O artigo de Danielle é longo e aborda com excelência todos os pontos que merecem uma avaliação mais cuidadosa: o desencadeamento desnecessário de ansiedade nos pacientes ao lerem informações que lhes são ininteligíveis; o acesso de familiares a dados que o paciente gostaria de manter sob sigilo; a eventual hesitação de pacientes em contar tudo o que gostariam (ou deveriam) para seus médicos; a mudança de comportamento dos médicos ao saberem que estão sendo observados; entre outros. Mas vou pedir licença para fazer um recorte do que me pareceu mais crucial nisso tudo: a perda de informações, sejam elas técnicas ou pessoais. A meu ver, isso é algo de enorme relevância no cuidado que pretendemos oferecer às pessoas.

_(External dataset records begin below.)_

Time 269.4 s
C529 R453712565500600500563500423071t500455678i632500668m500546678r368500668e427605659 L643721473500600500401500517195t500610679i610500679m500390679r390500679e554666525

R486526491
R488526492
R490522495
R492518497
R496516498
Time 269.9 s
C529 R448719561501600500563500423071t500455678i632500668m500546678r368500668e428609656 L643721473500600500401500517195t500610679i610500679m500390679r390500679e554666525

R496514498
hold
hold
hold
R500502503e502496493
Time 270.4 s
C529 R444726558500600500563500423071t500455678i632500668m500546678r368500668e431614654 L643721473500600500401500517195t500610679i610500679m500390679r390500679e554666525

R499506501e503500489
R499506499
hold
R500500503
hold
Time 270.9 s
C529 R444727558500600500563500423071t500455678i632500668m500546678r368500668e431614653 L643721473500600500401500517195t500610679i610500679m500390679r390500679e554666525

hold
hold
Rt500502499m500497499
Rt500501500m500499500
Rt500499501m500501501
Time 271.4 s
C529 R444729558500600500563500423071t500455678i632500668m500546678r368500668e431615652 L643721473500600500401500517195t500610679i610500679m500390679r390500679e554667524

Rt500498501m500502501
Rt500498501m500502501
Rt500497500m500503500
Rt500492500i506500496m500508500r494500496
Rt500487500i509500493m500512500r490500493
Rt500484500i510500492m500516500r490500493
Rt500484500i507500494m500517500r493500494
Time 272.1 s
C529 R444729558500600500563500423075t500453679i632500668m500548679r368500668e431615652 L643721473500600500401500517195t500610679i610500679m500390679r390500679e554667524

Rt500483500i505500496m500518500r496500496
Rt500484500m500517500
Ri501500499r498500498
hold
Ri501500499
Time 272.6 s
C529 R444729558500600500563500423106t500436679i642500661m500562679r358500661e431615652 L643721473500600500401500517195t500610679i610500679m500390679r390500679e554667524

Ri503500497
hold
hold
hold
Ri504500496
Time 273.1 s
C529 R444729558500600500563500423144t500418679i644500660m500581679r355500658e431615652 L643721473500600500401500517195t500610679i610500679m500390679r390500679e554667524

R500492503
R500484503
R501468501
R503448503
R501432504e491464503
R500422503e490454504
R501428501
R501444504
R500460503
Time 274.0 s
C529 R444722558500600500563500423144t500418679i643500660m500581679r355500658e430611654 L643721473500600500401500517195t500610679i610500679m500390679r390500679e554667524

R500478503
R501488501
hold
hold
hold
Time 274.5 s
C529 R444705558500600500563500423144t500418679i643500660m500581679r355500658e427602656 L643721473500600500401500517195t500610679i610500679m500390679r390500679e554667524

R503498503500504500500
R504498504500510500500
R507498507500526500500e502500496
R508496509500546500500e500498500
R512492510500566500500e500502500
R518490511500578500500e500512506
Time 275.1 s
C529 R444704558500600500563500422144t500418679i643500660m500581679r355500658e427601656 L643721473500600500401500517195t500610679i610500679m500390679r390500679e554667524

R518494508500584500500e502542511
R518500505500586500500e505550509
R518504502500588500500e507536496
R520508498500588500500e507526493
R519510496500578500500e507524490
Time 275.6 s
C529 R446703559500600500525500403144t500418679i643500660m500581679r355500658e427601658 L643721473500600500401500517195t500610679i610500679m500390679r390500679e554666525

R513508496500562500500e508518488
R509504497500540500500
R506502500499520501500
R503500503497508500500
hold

Fiquei algum tempo imaginando como seria vivenciar essa “suspensão das cortinas” no atendimento a pacientes. Na verdade, imaginei como seria a experiência específica de um paciente acessando as anotações de seu médico logo após a consulta e descobrindo que, entre as possibilidades para sua dor na coluna, está uma metástase de um câncer de próstata que ele julgava curado há alguns anos. Esta é uma hipótese plausível para um paciente com esta queixa e que tenha um histórico oncológico, mas não necessariamente é a hipótese mais provável. Se estivermos falando de uma neoplasia de comportamento indolente, adequadamente tratada em seu estágio inicial e sem sinais de recidiva há anos, a possibilidade de uma metástase pode ser remota, devendo constar no prontuário apenas por uma questão de raciocínio clínico. É assim que nós, médicos, somos treinados: pensamos em diagnósticos diferenciais e os colocamos em ordem de probabilidade e de gravidade, buscando sempre descartar o que for mais grave e procurar pelo que é mais provável. Mas não é razoável imaginar que o paciente terá um raciocínio semelhante – ele não tem o conhecimento e o treinamento necessários para isso (sem falar na distorção que suas emoções afloradas podem causar em sua capacidade de compreensão). É muito mais provável que, ao ler a hipótese registrada pelo médico, ainda que seja a mais remota de todas, ele se convença imediatamente que o câncer retornou e que seus dias estão contados. Não me parece justo que alguém passe por algo assim.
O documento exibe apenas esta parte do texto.